Rhododendron 'Loderi King George'.
I have gardened for a long time, surely something of value has accumulated, some little sixpence of utility has slipped down the back of the horticultural sofa? I'm not convinced. The less I think about things, and the fewer decisions I make, the better the outcomes seem to be. "Let your mind go and your body will follow". It was written about roller-skating, but it's true of gardens as well. I struggled to locate the quote in a memory that has been ravaged by moths. It was Steve Martin's insightful "L.A. Story". I knew it was one of the modern classics.

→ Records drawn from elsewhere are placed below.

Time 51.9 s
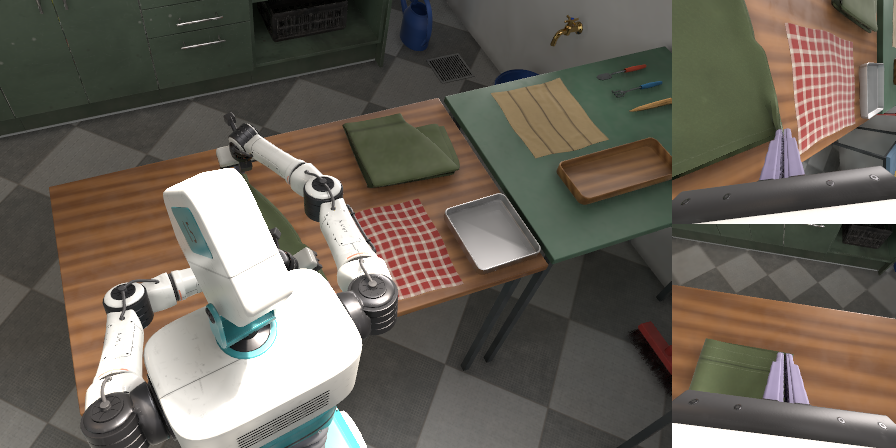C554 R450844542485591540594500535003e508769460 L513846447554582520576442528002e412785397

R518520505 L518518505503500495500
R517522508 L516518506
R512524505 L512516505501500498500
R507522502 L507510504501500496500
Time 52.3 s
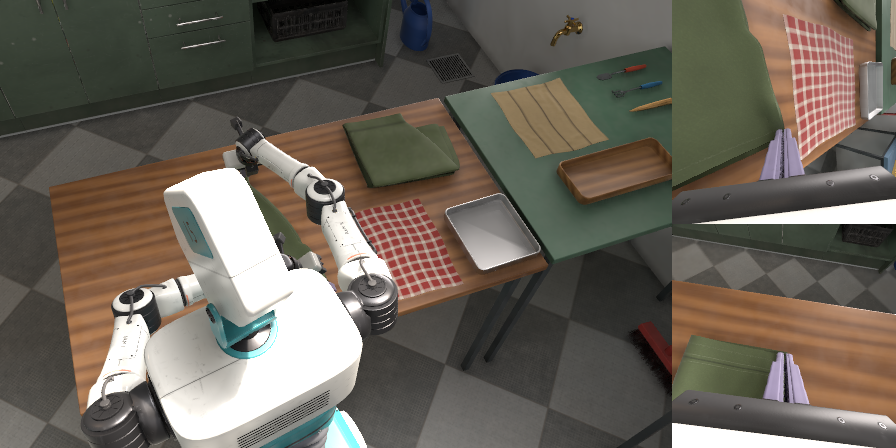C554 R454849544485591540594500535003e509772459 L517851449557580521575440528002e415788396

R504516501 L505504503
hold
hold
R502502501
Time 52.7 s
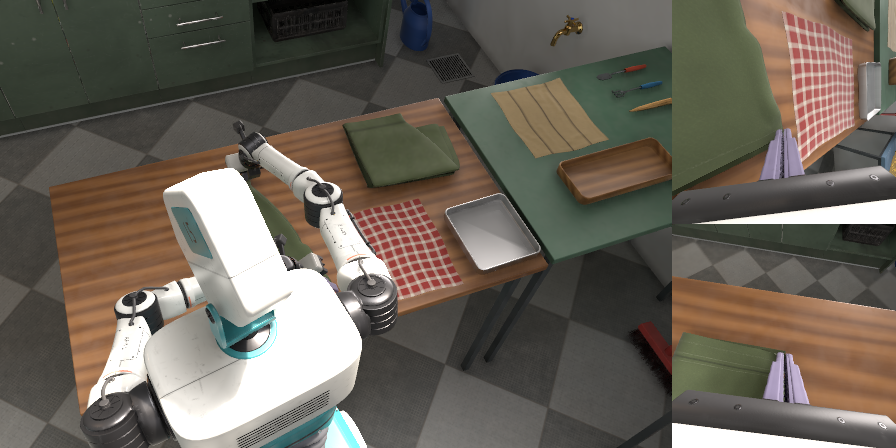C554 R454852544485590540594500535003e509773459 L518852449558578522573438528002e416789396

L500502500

Which leads directly to Rhododendron, though the path may have been obscured by moths. I don't like Rhododendron, they are too popular, too attractive. There are too many of them. It is a disaffection arising from determination. I don't like them, I'm not going to like them, absolutely not. On a dreamy May day in a sun spangled woodland I was wandering with a vacant smile on my face when a bubble of perfume landed on my head. It could as easily have been a falling branch, I was stunned. It was the scent from Rhododendron 'Loderi King George'. I don't like Rhododendron and this was the first exception I had to make. I have three in the garden now and I would have more. The first flowers fill me with a joy that exceeds my ability to express. Perhaps it really was a falling branch.
During the week I visited a garden filled to the brim with the rhythmic delight of walking. Non-specific loveliness in a sunny evening. A pink Rhododendron blob, that same familiar bubble of perfume, that same vacant smile.

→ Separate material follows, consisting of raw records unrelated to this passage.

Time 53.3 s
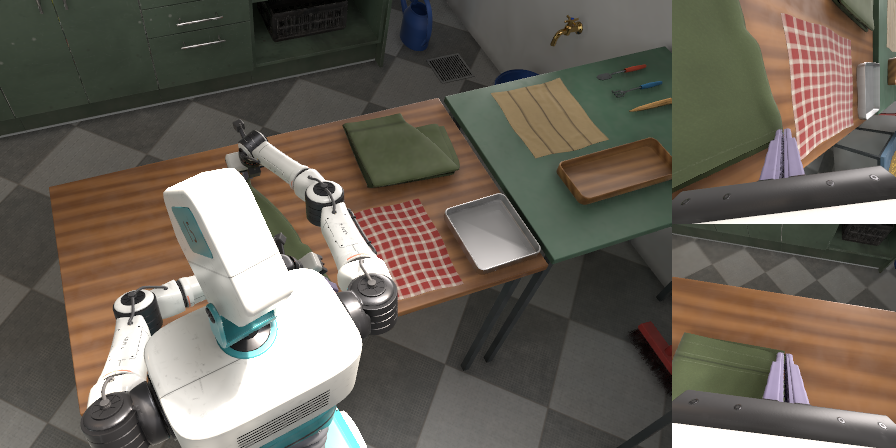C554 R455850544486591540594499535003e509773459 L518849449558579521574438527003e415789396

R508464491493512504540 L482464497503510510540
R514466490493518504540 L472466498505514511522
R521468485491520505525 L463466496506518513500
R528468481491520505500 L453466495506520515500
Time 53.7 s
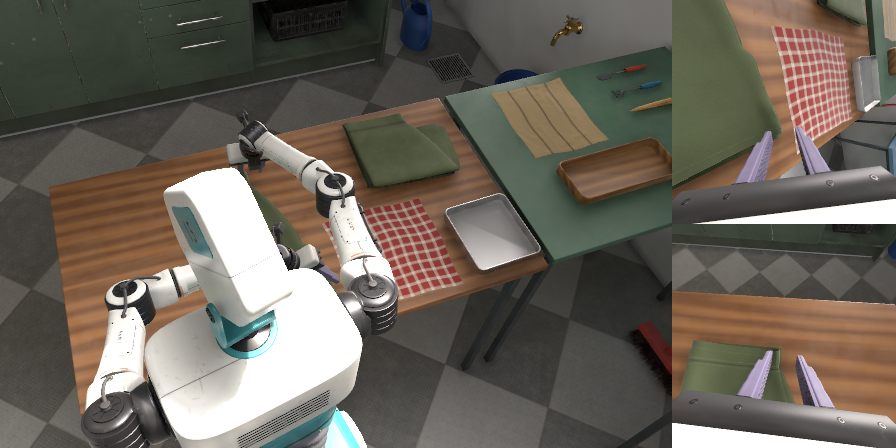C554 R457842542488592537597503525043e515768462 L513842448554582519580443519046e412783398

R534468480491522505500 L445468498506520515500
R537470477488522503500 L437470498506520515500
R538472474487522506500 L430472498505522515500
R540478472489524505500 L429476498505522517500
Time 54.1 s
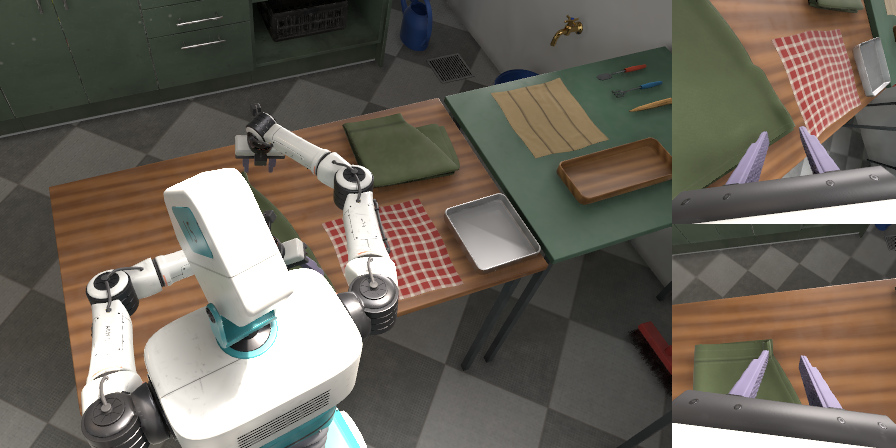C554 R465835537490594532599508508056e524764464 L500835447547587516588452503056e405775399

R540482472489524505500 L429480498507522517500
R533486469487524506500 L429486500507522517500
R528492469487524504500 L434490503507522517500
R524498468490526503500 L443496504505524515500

I really don't like Rhododendron, but perhaps I should put thought aside because I really do.


5th May 2019

Tritonia securigera .
I'm not entirely sure how it happens but I am occasionally misrepresented as being either patient or knowledgeable. I am neither. Almost everything that I thought I knew seems to have changed as I grind my teeth watching. Facts are like monoctyledons, always turning up in unexpected places. Take the Tritonia for example. It's a small genus with some interesting species. They are a little confused in cultivation but nothing that observation and familiarity can't resolve, or so it seemed. I have a few, I grew them side by side in pots for comparison. It was slowly driving me insane. As with Romulea before it, I reached the point of intolerance. The Romulea had seeded around so that all of the labels should have read "Romulea, mixed species". Their uniqueness was absorbed by the compost collective. Tritonia were treated less harshly. I moved all of the pots outside in the hope that winter would simplify the problem. It hasn't. I had a pot of the cream form of T. lineata (as far as I can tell, there is only a cream form). It was small but charming. This is T. securigera growing in the same pot now. Perhaps it was just lonely and felt like visiting. I'm not getting wiser, I'm getting angrier. I'm not going to compost them, I'm going to tip them onto the herbaceous border to take their chances.
So in brief, a delightful week in the garden despite my best efforts to understand anything.